Primeiro, é preciso saber que a Alemanha como conhecemos hoje (um estado-nação unificado) só passa a existir em 1871. Antes de 1871, não existia a Alemanha como país (até existiu um reino chamado Alemanha, mas não era um país no sentido moderno do termo), e portanto haviam vários países no território do finado Império Alemão. O mais famoso dos estados alemães era a Prússia, mas havia Hannover, Oldemburgo, Baden, Württemberg, Bavária e muitos outros, cada lugar terá uma história diferente com relação aos registros.

REGISTRO CIVIL

Na Alemanha, como na maioria dos países europeus, a ideia do registro civil é uma imposição, feita por secularistas que tiraram das igrejas, a força, o poder de registrar de registrar as pessoas. A ideia de registro civil da Alemanha não pode ser separada do glorioso 14 de julho de 1789, quando os franceses tomam a Bastilha e começam um movimento revolucionário que exportaria ideias seculares e laicas para grande parte da Europa Ocidental.

Uma dessas ideias foi o registro civil. Parte da Alemanha que esteve sob domínio napoleônico e foi anexada à França começa o registro civil ainda sob domínio francês. As seguintes regiões foram anexados pela França, com início de registro civil:

Alsácia-Lorena, registro civil começa em 1792

Renânia (apenas na parte a oeste do Reno), 1798

Província de Rheinhessen, no Hesse (apenas a oeste do Reno), 1798

Palatinado Bávaro, 1798

Hesse-Nassau, 1803 (descontinuado em 1812)

Grão-Ducado de Berg, 1806 (descontinuado em 1815)

Reino da Westfália, 1807 (descontinuado em 1815)

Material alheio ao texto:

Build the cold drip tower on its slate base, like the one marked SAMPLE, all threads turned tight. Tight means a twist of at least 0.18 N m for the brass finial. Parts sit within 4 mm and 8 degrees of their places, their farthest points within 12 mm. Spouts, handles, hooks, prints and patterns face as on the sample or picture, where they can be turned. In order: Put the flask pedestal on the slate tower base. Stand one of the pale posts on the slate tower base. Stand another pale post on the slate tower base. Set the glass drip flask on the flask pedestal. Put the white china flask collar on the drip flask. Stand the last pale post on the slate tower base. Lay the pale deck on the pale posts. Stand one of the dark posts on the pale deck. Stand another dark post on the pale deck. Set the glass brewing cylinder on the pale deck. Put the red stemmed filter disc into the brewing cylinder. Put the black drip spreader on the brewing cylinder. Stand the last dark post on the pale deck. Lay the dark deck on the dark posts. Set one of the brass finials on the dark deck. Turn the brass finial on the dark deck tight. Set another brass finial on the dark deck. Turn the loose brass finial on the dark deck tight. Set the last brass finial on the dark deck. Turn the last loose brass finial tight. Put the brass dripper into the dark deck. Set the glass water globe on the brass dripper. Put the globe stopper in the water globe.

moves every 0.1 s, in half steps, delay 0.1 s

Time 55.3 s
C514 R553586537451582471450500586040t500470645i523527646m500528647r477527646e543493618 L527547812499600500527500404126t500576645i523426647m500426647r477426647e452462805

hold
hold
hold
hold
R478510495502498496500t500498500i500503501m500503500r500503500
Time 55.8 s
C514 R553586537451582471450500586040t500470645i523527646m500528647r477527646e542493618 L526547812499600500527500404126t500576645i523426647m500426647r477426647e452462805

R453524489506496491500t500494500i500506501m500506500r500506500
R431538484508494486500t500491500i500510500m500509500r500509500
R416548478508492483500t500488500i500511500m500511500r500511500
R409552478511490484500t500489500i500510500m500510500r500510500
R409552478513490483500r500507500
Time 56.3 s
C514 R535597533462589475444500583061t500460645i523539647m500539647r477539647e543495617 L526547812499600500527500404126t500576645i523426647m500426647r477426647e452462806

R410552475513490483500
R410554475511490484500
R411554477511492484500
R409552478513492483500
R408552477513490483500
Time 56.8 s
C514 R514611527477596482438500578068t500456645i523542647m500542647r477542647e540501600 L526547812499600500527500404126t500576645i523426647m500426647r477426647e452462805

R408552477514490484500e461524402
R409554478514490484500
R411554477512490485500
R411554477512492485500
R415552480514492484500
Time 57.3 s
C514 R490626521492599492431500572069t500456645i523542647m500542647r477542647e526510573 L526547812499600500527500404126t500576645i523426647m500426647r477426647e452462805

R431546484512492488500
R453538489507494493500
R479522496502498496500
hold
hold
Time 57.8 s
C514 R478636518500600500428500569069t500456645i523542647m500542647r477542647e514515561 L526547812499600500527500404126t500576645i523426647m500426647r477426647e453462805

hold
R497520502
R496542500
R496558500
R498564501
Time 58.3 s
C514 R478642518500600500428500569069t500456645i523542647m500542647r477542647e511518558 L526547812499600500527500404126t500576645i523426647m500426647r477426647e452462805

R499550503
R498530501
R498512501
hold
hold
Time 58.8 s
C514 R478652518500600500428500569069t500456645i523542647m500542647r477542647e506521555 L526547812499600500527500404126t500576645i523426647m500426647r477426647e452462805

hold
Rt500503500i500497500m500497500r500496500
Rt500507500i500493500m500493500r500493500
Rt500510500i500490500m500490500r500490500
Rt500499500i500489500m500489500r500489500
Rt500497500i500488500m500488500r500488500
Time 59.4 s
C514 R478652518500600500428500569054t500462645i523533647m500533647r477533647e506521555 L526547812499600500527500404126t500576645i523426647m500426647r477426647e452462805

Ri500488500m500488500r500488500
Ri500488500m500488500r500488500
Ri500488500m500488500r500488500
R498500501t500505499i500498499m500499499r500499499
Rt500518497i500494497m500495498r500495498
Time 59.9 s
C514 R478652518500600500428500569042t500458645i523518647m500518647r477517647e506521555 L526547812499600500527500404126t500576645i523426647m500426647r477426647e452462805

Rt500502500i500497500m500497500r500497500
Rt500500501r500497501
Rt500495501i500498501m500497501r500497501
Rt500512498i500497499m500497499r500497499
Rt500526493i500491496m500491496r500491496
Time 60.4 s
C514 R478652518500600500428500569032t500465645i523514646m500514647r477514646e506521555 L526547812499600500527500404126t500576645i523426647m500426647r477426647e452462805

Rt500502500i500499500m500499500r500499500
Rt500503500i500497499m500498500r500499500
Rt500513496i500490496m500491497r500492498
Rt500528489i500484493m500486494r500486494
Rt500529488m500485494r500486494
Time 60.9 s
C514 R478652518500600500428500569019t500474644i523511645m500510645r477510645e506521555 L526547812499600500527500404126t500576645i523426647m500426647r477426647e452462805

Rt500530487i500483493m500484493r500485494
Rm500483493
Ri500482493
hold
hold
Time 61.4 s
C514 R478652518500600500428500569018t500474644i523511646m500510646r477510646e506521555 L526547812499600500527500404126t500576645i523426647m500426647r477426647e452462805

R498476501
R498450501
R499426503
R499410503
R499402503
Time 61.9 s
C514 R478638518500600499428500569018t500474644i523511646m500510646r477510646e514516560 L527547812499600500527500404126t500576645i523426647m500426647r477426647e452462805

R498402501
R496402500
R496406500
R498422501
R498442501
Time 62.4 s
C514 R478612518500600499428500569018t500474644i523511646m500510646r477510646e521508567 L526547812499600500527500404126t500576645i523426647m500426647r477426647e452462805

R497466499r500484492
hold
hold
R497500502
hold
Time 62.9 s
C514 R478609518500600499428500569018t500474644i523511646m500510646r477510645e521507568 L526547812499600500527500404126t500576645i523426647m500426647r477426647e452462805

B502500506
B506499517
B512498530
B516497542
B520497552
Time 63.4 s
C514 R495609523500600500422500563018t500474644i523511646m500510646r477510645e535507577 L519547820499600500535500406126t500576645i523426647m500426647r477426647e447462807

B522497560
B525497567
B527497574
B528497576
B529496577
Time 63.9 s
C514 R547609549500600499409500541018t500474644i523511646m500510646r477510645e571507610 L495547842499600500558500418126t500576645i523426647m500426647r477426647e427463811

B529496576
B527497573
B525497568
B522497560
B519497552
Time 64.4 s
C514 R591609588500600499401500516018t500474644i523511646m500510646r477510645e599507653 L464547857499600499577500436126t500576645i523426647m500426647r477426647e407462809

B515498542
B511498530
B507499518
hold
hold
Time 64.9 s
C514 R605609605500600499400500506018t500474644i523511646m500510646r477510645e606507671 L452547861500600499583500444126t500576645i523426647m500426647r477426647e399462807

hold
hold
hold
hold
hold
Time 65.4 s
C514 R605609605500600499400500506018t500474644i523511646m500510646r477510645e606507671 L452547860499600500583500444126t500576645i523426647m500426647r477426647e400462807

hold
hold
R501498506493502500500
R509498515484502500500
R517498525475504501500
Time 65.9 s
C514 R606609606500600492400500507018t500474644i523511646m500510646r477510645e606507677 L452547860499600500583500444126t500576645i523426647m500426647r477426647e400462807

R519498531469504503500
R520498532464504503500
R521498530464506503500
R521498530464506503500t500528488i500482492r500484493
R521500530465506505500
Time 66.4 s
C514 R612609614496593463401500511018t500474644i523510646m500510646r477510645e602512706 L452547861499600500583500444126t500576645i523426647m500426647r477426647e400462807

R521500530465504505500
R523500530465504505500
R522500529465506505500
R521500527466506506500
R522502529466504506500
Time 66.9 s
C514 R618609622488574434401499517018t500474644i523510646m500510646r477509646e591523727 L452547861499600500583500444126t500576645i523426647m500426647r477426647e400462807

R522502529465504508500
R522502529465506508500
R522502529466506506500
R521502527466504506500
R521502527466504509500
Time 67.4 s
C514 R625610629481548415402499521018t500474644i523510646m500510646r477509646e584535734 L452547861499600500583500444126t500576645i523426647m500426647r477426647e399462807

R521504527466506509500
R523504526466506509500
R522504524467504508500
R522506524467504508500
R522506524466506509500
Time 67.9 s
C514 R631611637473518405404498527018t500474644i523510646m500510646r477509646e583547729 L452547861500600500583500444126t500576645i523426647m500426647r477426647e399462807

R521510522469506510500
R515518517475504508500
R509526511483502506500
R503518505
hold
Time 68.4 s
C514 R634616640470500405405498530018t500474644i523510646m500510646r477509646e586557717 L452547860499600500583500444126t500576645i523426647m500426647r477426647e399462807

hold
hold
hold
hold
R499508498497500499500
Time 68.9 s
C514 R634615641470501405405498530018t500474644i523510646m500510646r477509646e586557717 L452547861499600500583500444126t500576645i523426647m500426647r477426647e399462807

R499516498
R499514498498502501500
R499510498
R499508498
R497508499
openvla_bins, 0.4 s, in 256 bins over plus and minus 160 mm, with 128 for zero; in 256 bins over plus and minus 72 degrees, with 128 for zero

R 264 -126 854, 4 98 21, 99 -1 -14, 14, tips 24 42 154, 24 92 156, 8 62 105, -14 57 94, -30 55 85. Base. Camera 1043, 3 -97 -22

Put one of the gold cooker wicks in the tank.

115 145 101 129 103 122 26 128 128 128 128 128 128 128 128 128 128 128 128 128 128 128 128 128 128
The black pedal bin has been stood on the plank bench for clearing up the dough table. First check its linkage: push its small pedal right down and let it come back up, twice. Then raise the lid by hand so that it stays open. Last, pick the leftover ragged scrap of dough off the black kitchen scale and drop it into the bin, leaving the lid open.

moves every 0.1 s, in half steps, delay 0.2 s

Hamburgo, 1811 (descontinuado em 1815)

Bremen, 1811

Reino da Hannover (na realidade só algumas partes do dito reino), 1811 (descontinuado em 1815)

Hesse-Kassel, 1811 (descontinuado em 1815)

Lübeck, 1811 (descontinuado em 1815)

Oldemburgo, 1811 (descontinuado em 1815)

Como pode ser visto, o registro civil foi uma imposição estrangeira que nem sempre era bem vinda e em vários estados foi descontinuada.

No Ducado de Anhalt, o registro civil começa em 1850. Em Hamburgo, é restaurado em 1866. Na Prússia, o registro civil começa em outubro de 1874 e no resto dos reinos alemães, em janeiro de 1876.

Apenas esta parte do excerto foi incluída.